About “Ransom.FileCryptor.VMP” infection

Malware Removal

The Ransom.FileCryptor.VMP is considered dangerous by lots of security experts. When this infection is active, you may notice unwanted processes in Task Manager list.

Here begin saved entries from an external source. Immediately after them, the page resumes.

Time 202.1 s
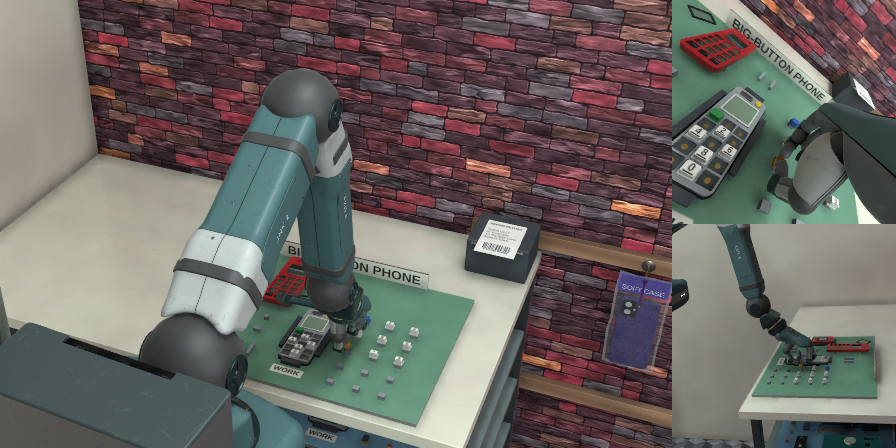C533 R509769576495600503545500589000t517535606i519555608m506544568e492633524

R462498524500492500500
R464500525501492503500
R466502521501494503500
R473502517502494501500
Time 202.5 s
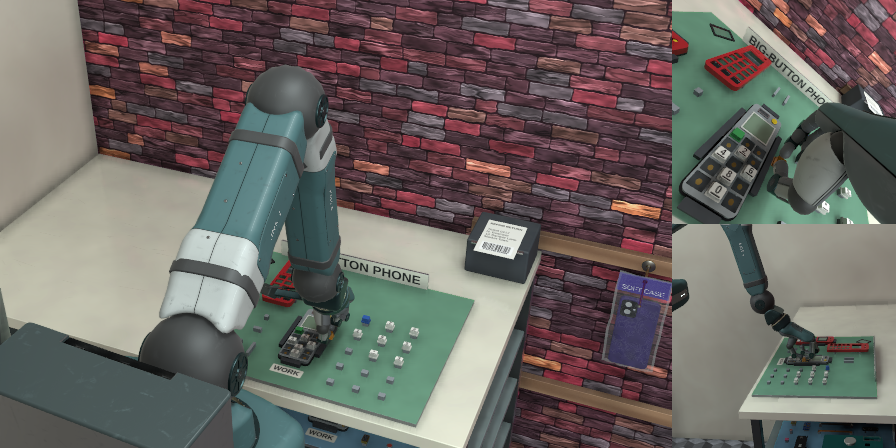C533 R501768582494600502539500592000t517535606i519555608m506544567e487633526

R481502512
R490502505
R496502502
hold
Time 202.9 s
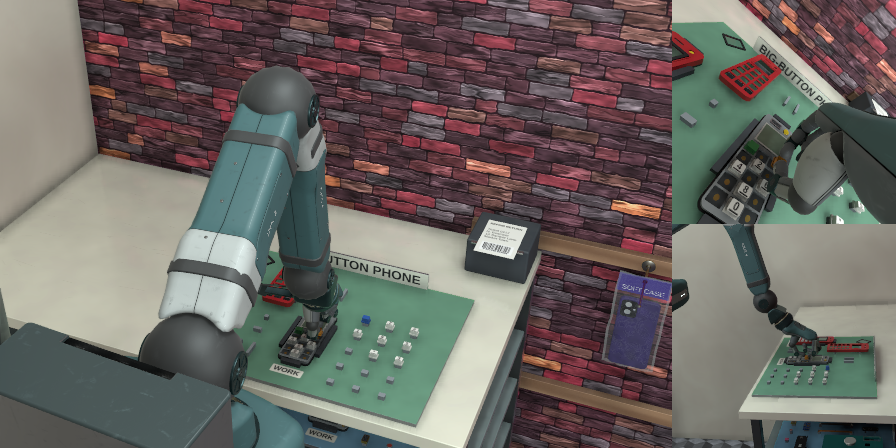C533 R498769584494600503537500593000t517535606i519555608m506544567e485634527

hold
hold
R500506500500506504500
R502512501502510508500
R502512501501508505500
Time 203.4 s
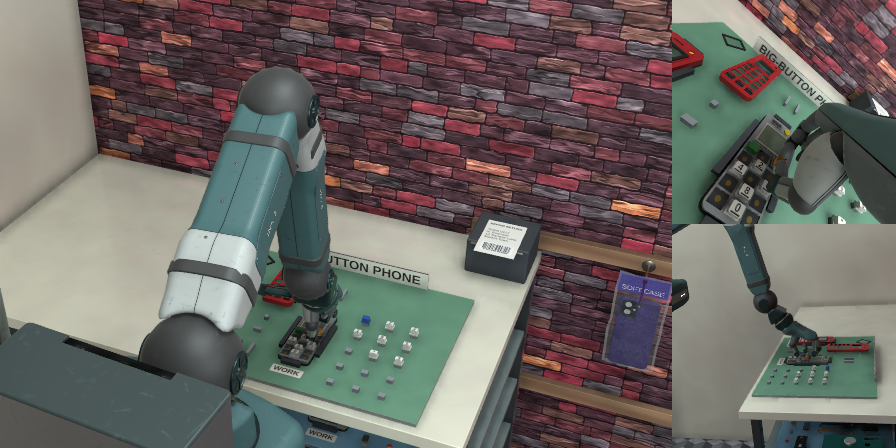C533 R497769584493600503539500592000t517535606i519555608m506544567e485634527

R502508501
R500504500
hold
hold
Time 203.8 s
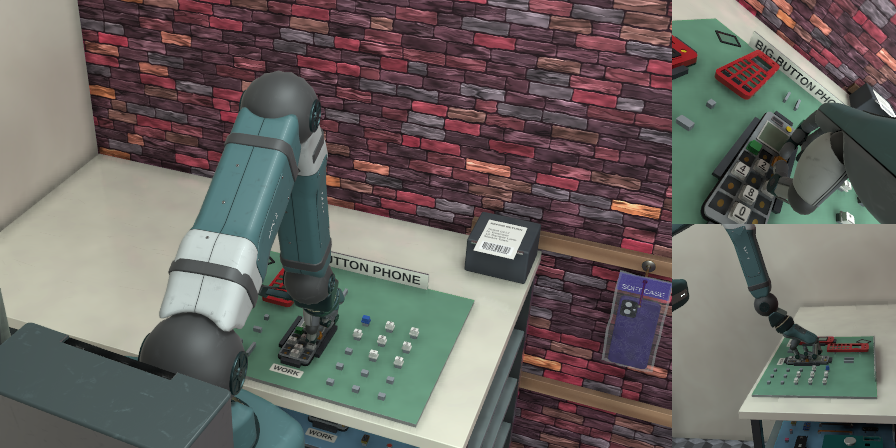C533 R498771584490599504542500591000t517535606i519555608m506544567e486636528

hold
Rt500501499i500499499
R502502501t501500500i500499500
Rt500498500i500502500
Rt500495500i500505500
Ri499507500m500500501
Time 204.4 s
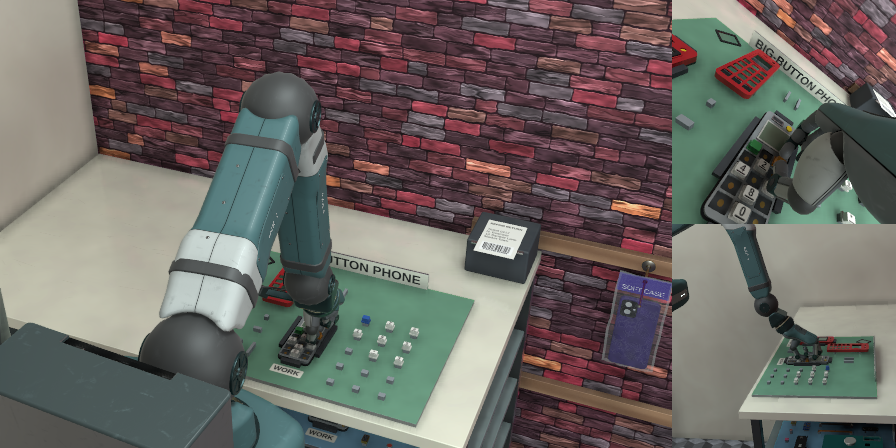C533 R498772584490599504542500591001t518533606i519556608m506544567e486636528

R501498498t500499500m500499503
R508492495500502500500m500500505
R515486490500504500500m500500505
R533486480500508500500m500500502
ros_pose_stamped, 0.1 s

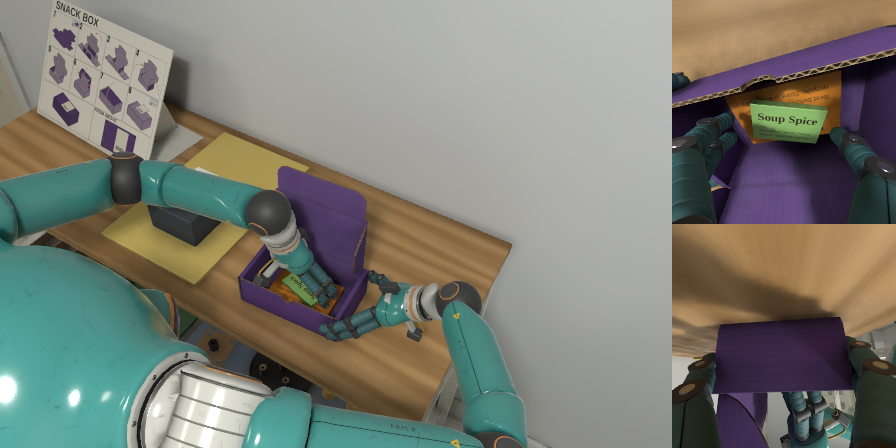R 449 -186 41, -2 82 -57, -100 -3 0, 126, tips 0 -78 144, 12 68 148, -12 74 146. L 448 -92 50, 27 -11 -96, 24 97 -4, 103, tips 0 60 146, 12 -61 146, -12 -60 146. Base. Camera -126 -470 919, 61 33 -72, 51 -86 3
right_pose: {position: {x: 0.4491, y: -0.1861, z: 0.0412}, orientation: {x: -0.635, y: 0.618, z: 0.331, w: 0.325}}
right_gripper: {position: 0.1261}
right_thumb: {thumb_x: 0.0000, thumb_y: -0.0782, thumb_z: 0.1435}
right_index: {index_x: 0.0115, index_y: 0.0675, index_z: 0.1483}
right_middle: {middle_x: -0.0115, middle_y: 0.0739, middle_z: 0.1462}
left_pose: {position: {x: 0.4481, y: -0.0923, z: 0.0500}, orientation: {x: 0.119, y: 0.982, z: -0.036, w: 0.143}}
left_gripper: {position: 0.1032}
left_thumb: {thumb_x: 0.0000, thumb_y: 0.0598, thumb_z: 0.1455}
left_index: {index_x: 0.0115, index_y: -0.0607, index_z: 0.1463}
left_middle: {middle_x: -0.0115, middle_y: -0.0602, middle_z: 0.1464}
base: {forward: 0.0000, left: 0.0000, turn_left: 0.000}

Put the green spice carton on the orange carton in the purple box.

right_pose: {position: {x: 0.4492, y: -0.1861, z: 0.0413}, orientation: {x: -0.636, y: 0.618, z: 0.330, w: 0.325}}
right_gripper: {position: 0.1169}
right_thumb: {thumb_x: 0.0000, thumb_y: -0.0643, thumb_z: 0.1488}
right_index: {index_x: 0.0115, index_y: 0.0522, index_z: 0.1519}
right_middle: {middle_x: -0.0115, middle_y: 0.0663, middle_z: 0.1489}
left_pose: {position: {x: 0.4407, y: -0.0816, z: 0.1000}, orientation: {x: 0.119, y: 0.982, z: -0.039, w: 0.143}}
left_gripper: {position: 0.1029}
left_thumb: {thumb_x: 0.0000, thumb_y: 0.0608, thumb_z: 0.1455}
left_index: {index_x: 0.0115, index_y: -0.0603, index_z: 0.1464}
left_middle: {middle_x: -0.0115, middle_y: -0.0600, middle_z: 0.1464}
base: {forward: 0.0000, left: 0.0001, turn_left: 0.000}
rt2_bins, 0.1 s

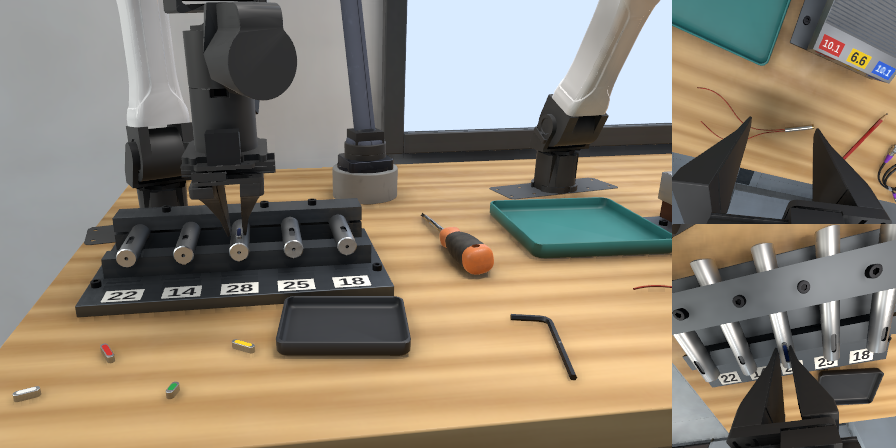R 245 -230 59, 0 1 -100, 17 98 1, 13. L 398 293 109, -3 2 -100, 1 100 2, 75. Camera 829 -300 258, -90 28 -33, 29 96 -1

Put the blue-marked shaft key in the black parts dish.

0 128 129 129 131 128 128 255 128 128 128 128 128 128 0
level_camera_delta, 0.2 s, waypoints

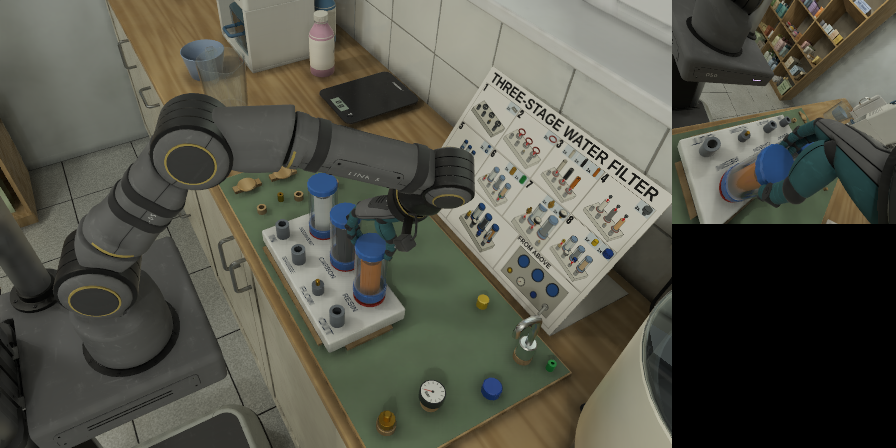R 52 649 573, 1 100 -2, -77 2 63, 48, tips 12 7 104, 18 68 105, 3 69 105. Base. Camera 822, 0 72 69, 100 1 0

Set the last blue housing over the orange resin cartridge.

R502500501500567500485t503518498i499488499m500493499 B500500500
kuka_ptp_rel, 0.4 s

In this case, it is adviced to scan your computer with GridinSoft Anti-Malware.

GridinSoft Anti-Malware

Gridinsoft Anti-Malware

Removing PC viruses manually may take hours and may damage your PC in the process. We recommend using GridinSoft Anti-Malware for virus removal. Allows to complete scan and cure your PC during the trial period.
6-day free trial available.

What Ransom.FileCryptor.VMP virus can do?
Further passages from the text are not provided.